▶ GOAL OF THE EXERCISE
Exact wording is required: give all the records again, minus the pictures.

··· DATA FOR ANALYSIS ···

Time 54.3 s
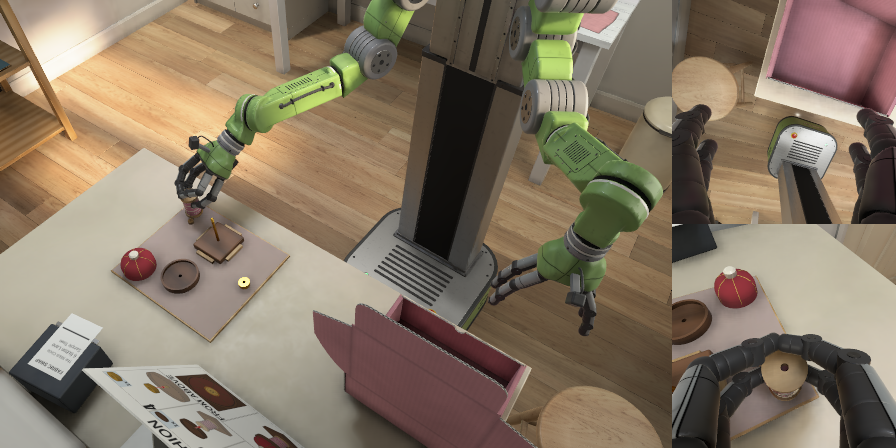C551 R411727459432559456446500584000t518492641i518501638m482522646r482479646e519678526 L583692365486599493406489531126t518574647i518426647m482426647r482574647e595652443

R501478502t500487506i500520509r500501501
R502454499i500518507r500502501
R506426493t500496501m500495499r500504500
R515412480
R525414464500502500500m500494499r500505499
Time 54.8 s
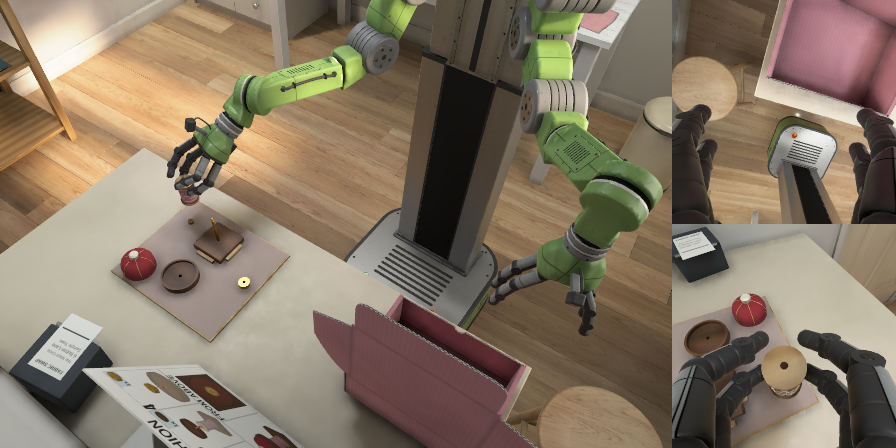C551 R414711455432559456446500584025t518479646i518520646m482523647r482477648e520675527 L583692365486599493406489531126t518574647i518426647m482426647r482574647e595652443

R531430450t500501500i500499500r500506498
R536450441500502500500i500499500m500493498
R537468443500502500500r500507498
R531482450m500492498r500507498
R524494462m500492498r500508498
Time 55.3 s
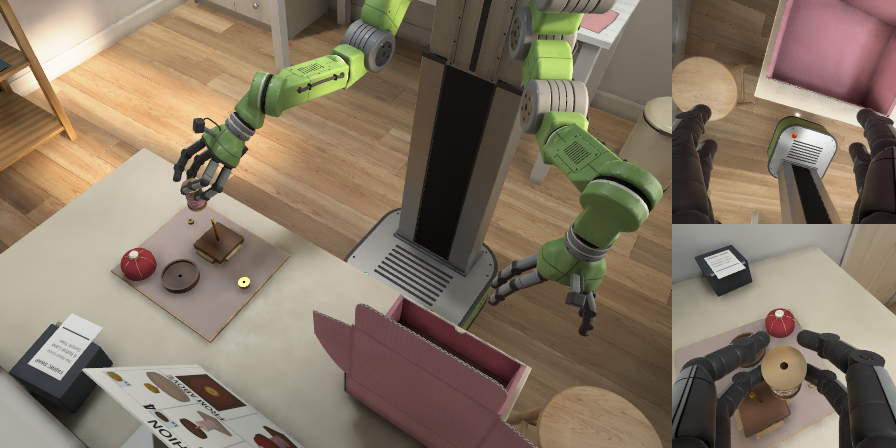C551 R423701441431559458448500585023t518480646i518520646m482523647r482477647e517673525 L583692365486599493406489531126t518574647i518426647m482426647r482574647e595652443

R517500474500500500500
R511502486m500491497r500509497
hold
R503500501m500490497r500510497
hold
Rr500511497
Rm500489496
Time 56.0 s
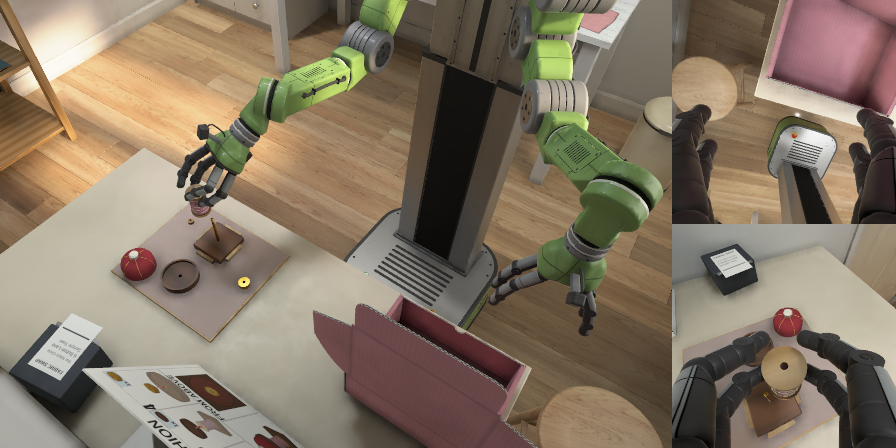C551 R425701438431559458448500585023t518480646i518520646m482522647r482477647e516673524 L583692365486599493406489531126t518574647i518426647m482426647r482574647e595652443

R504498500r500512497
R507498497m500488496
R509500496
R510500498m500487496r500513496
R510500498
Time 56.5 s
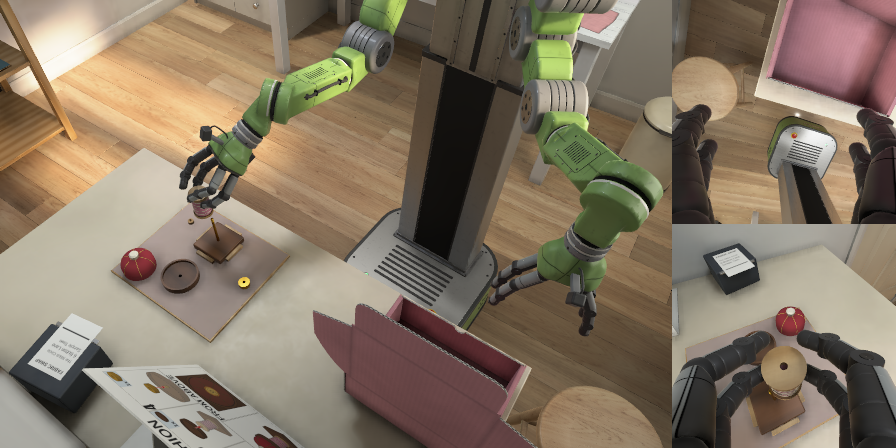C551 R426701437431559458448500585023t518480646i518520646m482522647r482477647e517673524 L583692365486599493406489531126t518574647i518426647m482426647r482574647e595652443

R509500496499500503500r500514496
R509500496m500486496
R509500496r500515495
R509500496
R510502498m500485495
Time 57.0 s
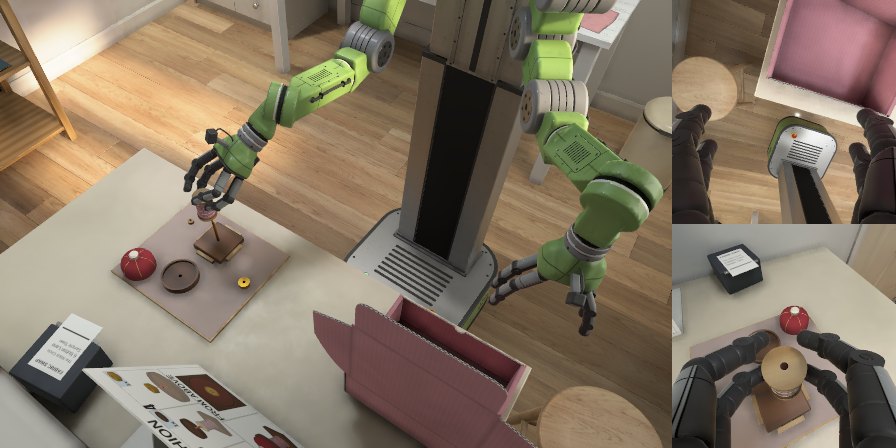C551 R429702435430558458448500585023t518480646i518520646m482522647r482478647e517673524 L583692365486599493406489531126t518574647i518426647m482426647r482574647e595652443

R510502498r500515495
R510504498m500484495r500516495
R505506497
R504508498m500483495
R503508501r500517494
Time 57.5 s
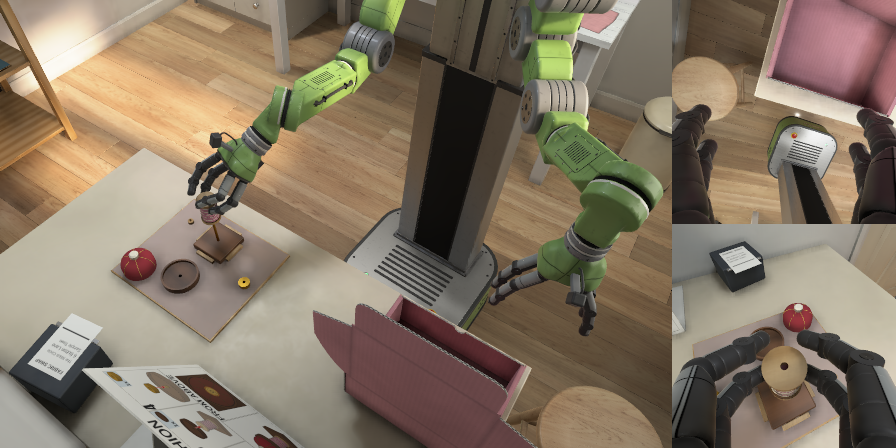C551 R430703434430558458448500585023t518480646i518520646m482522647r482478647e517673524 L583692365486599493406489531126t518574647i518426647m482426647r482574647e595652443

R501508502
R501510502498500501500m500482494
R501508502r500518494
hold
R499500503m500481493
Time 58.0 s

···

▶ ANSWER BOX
Time 54.3 s
C551 R411727459432559456446500584000t518492641i518501638m482522646r482479646e519678526 L583692365486599493406489531126t518574647i518426647m482426647r482574647e595652443

R501478502t500487506i500520509r500501501
R502454499i500518507r500502501
R506426493t500496501m500495499r500504500
R515412480
R525414464500502500500m500494499r500505499
Time 54.8 s
C551 R414711455432559456446500584025t518479646i518520646m482523647r482477648e520675527 L583692365486599493406489531126t518574647i518426647m482426647r482574647e595652443

R531430450t500501500i500499500r500506498
R536450441500502500500i500499500m500493498
R537468443500502500500r500507498
R531482450m500492498r500507498
R524494462m500492498r500508498
Time 55.3 s
C551 R423701441431559458448500585023t518480646i518520646m482523647r482477647e517673525 L583692365486599493406489531126t518574647i518426647m482426647r482574647e595652443

R517500474500500500500
R511502486m500491497r500509497
hold
R503500501m500490497r500510497
hold
Rr500511497
Rm500489496
Time 56.0 s
C551 R425701438431559458448500585023t518480646i518520646m482522647r482477647e516673524 L583692365486599493406489531126t518574647i518426647m482426647r482574647e595652443

R504498500r500512497
R507498497m500488496
R509500496
R510500498m500487496r500513496
R510500498
Time 56.5 s
C551 R426701437431559458448500585023t518480646i518520646m482522647r482477647e517673524 L583692365486599493406489531126t518574647i518426647m482426647r482574647e595652443

R509500496499500503500r500514496
R509500496m500486496
R509500496r500515495
R509500496
R510502498m500485495
Time 57.0 s
C551 R429702435430558458448500585023t518480646i518520646m482522647r482478647e517673524 L583692365486599493406489531126t518574647i518426647m482426647r482574647e595652443

R510502498r500515495
R510504498m500484495r500516495
R505506497
R504508498m500483495
R503508501r500517494
Time 57.5 s
C551 R430703434430558458448500585023t518480646i518520646m482522647r482478647e517673524 L583692365486599493406489531126t518574647i518426647m482426647r482574647e595652443

R501508502
R501510502498500501500m500482494
R501508502r500518494
hold
R499500503m500481493
Time 58.0 s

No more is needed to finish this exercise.